Vidwan:  Accomplished musician, in Carnatic music (cf. feminine Vidushi)
Evening News, New Delhi
9 June 1978

Music critics and mince-meat
 (with apologies to Ravi Shankar)
Sitar maestro Ravi Shankar, it is reported in the Press, has come out with some strong comments against music critics in India in his autobiography which is being serialized in a Bengali weekly.  According to him, says the report, they are "scholars in language but paupers in music."
But Ravi Shankar is not the only musician with a grouse against music critics.  The enterprising musicians Vidwan Veenachalam and Ustad Sitar Ali Khan have been hounded by music critics ever since they started experimenting with the so-called 'Carnatic-Hindustani jugal-bandhi.'

After their first jugal-bandhi in Madras in 1973, a critic there wrote that Hindustani music had unduly dominated the event, reducing Veenachalam's role to that of a mere accompanist, and that all basic elements of Carnatic music had been dumped in the Bay of Bengal.
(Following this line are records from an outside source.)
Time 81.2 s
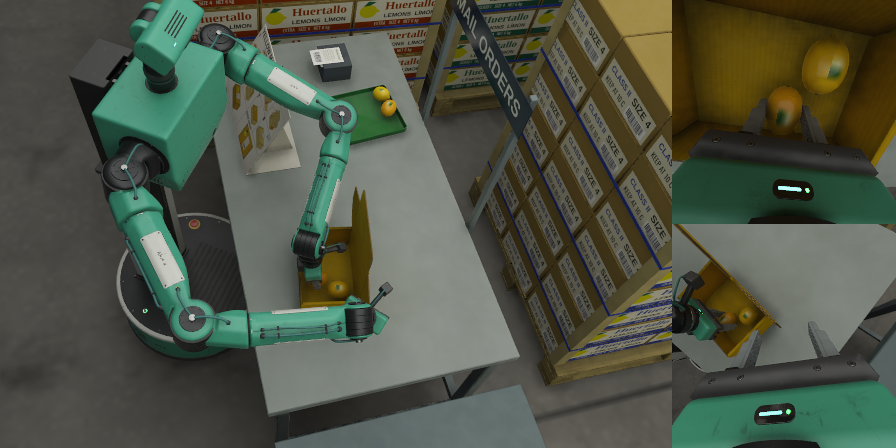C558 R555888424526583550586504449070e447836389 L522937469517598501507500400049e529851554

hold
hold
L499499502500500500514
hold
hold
The musicians thought over the matter carefully;  and when they gave their next jugal-bandhi recital in Bombay in 1974, Sitar Ali Khan was more restrained and let Veenachalam have his way in many things.  A Bombay critic wrote that the Northern musician had been swamped by his colleague from the South, and that Hindustani music had been consigned to the Arabian Sea.
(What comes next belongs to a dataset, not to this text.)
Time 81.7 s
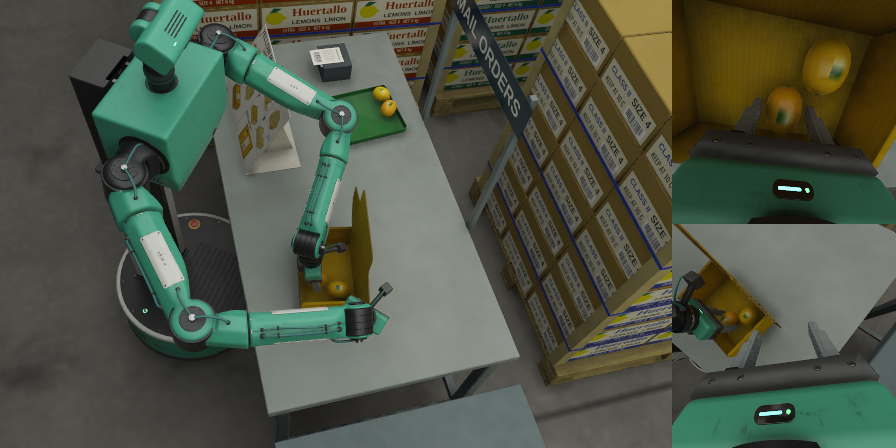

So, when they performed again together in Calcutta in 1975, the musicians tried to be absolutely fair to each other, and both of them under-played their roles.  And a Calcutta critic wrote that both of them were acting like dummies, and had merely accompanied the tanpur-player.

So in their jugal-bandhi in Ahmedabad in 1976, they had a word with the tanpur-player and asked him to tone down his instrument.  The upshot of it was that an Ahmedabad critic promptly said the tablah-player had made mince-meat out of the mridangam-player and the concert was a fiasco.
When the jugal-bandhists gave a performance in Madras again in 1977, they cautioned the tablah-player.  This time they thought they had everything squared up properly.  But our old friend, the music critic, was not impressed:  he asserted that the mridangam-player had swallowed the tablah-player.
I am sure Pandit Ravi Shankar knows all about the woes of Vidwan Veenachalam and Ustad Sitar Ali Khan, for I understand from reliable sources that they met the Maestro some time ago and asked for moral support.

"Don't worry!"  Ravi Shankar is reported to have told them.  "My autobiography will be appearing soon in a Bengali weekly.  I will be making mince-meat of the music critics, and you can swallow them!"


Postscript, 2013
So far as I can see, enterprising Carnatic and Hindustani musicians (both old and young, whether famous or otherwise) are by and large still struggling to achieve a proper equilibrium in their provocative joint ventures.   They do manage to get things right sometimes, but that usually seems to be a matter of chance rather than of cultivated control.  Of course, there are some exceptional cases where excellence and success are the natural results of such endeavours.

Both before and after I wrote the above light-hearted article, I had/have written several serious reviews and essays on such North-South encounters (as well as similar East-West encounters, between Indian and foreign musicians). I shall pull them out from my records in due course, for a critical re-look at these endlessly ongoing experiments.